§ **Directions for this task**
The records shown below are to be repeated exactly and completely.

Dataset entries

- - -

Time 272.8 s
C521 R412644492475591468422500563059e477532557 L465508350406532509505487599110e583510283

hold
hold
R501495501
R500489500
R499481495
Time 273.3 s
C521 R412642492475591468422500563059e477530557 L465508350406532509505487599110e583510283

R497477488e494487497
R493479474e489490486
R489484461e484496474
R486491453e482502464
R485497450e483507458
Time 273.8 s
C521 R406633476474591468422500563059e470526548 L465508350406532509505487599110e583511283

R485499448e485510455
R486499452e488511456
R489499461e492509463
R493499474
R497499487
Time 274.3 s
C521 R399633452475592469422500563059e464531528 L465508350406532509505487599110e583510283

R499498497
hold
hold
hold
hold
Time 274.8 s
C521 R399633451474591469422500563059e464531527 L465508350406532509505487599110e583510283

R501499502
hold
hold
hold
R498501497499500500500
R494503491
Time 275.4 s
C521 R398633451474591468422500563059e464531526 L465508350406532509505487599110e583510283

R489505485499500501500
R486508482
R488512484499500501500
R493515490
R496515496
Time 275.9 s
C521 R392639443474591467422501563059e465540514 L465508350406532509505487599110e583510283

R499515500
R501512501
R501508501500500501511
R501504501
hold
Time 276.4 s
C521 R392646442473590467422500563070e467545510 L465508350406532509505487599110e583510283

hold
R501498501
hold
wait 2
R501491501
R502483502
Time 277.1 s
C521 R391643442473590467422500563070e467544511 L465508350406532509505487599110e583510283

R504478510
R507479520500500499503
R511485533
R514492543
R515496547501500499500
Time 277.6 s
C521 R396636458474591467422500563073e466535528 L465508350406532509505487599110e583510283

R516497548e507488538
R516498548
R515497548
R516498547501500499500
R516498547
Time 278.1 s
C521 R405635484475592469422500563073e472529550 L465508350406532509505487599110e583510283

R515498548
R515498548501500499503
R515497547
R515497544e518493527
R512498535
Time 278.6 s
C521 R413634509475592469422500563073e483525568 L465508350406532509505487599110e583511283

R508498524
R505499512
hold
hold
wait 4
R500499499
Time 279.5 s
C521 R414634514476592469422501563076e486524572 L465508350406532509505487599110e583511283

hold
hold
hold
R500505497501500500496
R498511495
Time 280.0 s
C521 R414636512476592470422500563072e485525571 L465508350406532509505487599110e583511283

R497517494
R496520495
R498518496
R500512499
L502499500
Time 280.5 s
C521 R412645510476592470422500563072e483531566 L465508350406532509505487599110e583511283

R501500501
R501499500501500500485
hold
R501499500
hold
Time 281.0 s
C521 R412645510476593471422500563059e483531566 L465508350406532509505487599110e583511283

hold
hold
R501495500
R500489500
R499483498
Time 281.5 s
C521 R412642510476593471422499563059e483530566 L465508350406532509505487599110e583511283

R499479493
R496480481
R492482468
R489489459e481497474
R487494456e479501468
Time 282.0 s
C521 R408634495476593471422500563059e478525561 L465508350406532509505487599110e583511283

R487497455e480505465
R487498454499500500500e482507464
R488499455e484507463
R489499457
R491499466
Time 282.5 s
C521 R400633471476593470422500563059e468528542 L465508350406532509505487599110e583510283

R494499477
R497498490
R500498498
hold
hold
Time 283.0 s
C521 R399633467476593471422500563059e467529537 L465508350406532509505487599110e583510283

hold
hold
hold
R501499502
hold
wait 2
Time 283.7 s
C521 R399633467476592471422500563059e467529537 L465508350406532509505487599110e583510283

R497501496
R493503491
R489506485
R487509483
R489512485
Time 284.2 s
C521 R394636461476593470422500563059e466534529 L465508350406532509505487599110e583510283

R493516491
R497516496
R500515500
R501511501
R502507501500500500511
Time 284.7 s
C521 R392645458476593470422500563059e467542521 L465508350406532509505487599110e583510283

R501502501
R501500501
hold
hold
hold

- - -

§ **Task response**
Time 272.8 s
C521 R412644492475591468422500563059e477532557 L465508350406532509505487599110e583510283

hold
hold
R501495501
R500489500
R499481495
Time 273.3 s
C521 R412642492475591468422500563059e477530557 L465508350406532509505487599110e583510283

R497477488e494487497
R493479474e489490486
R489484461e484496474
R486491453e482502464
R485497450e483507458
Time 273.8 s
C521 R406633476474591468422500563059e470526548 L465508350406532509505487599110e583511283

R485499448e485510455
R486499452e488511456
R489499461e492509463
R493499474
R497499487
Time 274.3 s
C521 R399633452475592469422500563059e464531528 L465508350406532509505487599110e583510283

R499498497
hold
hold
hold
hold
Time 274.8 s
C521 R399633451474591469422500563059e464531527 L465508350406532509505487599110e583510283

R501499502
hold
hold
hold
R498501497499500500500
R494503491
Time 275.4 s
C521 R398633451474591468422500563059e464531526 L465508350406532509505487599110e583510283

R489505485499500501500
R486508482
R488512484499500501500
R493515490
R496515496
Time 275.9 s
C521 R392639443474591467422501563059e465540514 L465508350406532509505487599110e583510283

R499515500
R501512501
R501508501500500501511
R501504501
hold
Time 276.4 s
C521 R392646442473590467422500563070e467545510 L465508350406532509505487599110e583510283

hold
R501498501
hold
wait 2
R501491501
R502483502
Time 277.1 s
C521 R391643442473590467422500563070e467544511 L465508350406532509505487599110e583510283

R504478510
R507479520500500499503
R511485533
R514492543
R515496547501500499500
Time 277.6 s
C521 R396636458474591467422500563073e466535528 L465508350406532509505487599110e583510283

R516497548e507488538
R516498548
R515497548
R516498547501500499500
R516498547
Time 278.1 s
C521 R405635484475592469422500563073e472529550 L465508350406532509505487599110e583510283

R515498548
R515498548501500499503
R515497547
R515497544e518493527
R512498535
Time 278.6 s
C521 R413634509475592469422500563073e483525568 L465508350406532509505487599110e583511283

R508498524
R505499512
hold
hold
wait 4
R500499499
Time 279.5 s
C521 R414634514476592469422501563076e486524572 L465508350406532509505487599110e583511283

hold
hold
hold
R500505497501500500496
R498511495
Time 280.0 s
C521 R414636512476592470422500563072e485525571 L465508350406532509505487599110e583511283

R497517494
R496520495
R498518496
R500512499
L502499500
Time 280.5 s
C521 R412645510476592470422500563072e483531566 L465508350406532509505487599110e583511283

R501500501
R501499500501500500485
hold
R501499500
hold
Time 281.0 s
C521 R412645510476593471422500563059e483531566 L465508350406532509505487599110e583511283

hold
hold
R501495500
R500489500
R499483498
Time 281.5 s
C521 R412642510476593471422499563059e483530566 L465508350406532509505487599110e583511283

R499479493
R496480481
R492482468
R489489459e481497474
R487494456e479501468
Time 282.0 s
C521 R408634495476593471422500563059e478525561 L465508350406532509505487599110e583511283

R487497455e480505465
R487498454499500500500e482507464
R488499455e484507463
R489499457
R491499466
Time 282.5 s
C521 R400633471476593470422500563059e468528542 L465508350406532509505487599110e583510283

R494499477
R497498490
R500498498
hold
hold
Time 283.0 s
C521 R399633467476593471422500563059e467529537 L465508350406532509505487599110e583510283

hold
hold
hold
R501499502
hold
wait 2
Time 283.7 s
C521 R399633467476592471422500563059e467529537 L465508350406532509505487599110e583510283

R497501496
R493503491
R489506485
R487509483
R489512485
Time 284.2 s
C521 R394636461476593470422500563059e466534529 L465508350406532509505487599110e583510283

R493516491
R497516496
R500515500
R501511501
R502507501500500500511
Time 284.7 s
C521 R392645458476593470422500563059e467542521 L465508350406532509505487599110e583510283

R501502501
R501500501
hold
hold
hold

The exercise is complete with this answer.